5. Great Chinese Famine
Death Toll Estimate: 43 Million
Another century later and we’re now in a Communist-led China. The period 1958 to 1961 is also know as ‘the great leap forward’ – and it’s a sombre lesson in what can happen when a government attempts to change a country too quickly.
Although droughts and poor weather conditions led to the famine, the disaster can quite easily be seen as a consequence of the government’s attempts to rapidly transform the country from an agrarian economy into a modern communist society. Chinese peasants describe this period as the ‘three bitter years’, which is something of an understatement. Several decades later the Chinese economy became the largest in the world – but at quite a price.
4. Mongol Conquests
Death Toll Estimate: 60 Million
If there is one man who could be said to have more blood on his hands than anyone else in history, it is Genghis Khan. Under the leadership of Khan (and successors after his death), the Mongol empire grew into the largest land empire the world has ever seen – at its peak covering 16% of the Earth. The Mongol army swept across Asia, killing its rivals with great ferocity for the best part of two centuries. The death toll would certainly have been much higher if the Mongols had continued to progress west and into Europe.
Aside from all the killing, it wasn’t all bad under Mongol rule – with religious tolerance given to most faiths, as well as tax breaks for the poor.
3. World War 1
Death Toll Estimate: 65 Million
Although other wars had come close quite a few times, this was the first truly global war. The causes of the ‘great war’ are varied and rather complicated, but suffice it to say that in 1914 when the various European empires began to get too big for each other, they decided to form two vast alliances and fight it out for dominance.
Europe became divided, and dragged the rest of the world into its rapidly widening sinkhole. Outdated warfare tactics were deadly to the soldiers involved: these young men would often be ordered to walk very slowly towards the opponent’s machine-gun fire.
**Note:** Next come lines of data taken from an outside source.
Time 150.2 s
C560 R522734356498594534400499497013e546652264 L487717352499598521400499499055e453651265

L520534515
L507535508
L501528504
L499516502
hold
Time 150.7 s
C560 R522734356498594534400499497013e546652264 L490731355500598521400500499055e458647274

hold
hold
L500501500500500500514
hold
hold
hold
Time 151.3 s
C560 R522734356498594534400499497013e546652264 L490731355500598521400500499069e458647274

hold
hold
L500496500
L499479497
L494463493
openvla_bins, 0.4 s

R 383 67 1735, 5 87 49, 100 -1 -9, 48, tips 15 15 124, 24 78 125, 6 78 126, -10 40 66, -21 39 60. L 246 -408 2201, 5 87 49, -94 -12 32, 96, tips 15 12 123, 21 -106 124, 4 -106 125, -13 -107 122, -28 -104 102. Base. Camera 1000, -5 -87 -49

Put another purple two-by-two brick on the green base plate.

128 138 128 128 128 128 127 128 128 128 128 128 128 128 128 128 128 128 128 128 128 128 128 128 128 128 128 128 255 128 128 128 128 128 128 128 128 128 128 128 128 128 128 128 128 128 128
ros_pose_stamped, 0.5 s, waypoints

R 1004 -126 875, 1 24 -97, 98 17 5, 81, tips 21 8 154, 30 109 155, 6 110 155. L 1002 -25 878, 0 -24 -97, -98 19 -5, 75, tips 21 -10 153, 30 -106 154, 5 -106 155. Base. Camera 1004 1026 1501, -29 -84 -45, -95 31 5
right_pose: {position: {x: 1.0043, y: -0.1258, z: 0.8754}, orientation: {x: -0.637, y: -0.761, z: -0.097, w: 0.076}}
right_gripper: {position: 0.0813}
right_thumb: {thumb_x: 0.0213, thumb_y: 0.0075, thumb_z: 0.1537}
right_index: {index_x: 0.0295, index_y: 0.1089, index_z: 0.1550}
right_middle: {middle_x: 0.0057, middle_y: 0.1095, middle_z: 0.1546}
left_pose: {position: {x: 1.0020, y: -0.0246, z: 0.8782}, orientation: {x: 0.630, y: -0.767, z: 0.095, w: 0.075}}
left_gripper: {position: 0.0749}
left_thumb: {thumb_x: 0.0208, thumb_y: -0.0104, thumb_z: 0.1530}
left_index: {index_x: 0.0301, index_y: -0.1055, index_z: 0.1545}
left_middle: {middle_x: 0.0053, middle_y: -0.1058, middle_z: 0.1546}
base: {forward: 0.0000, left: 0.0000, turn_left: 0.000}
When the war finished in 1918, Europe and the world began to count the cost of so many lost lives. Most agreed that this madness could never happen again…
2. World War 2
Death Toll Estimate: 72 Million
Having taken a break from fighting for a few years, ‘total war’ broke out again in 1939. The two teams divided again into vast forces, and called themselves the Allies and the Axis. During the short break before the war, each country had decided to build some new killing machines – taking to the skies and to the sea, and developing more efficient land-based vehicles as well as automatic weapons their soldiers could now carry. And as if this wasn’t enough, a certain country decided to build a very big bomb. The Allies eventually ‘won’ the war, though 85% of the death toll came from their side, with the Soviet Union and China seeing the greatest casualties. The majority of deaths also came outside of the combat zone, and can therefore be attributed to war crimes.
1. European Colonization of the Americas
Death Toll Estimate: 100 Million
When Christopher Columbus, John Cabot and other explorers in the 15th century found a new continent, it must’ve seemed like the dawn of a new age. Here was a new paradise that adventurous Europeans could call their new home. There was, however, one problem: this land already had an indigenous population.
Over the following centuries, the seafaring Europeans brought vast death tolls to what is now referred to as North and South America. Although war and invasion can account for a hefty chunk of these casualties, it was the natives’ lack of immunity to European diseases that caused the most deaths. Some estimates state that 80% of the Native American population died as a result of contact with Europeans.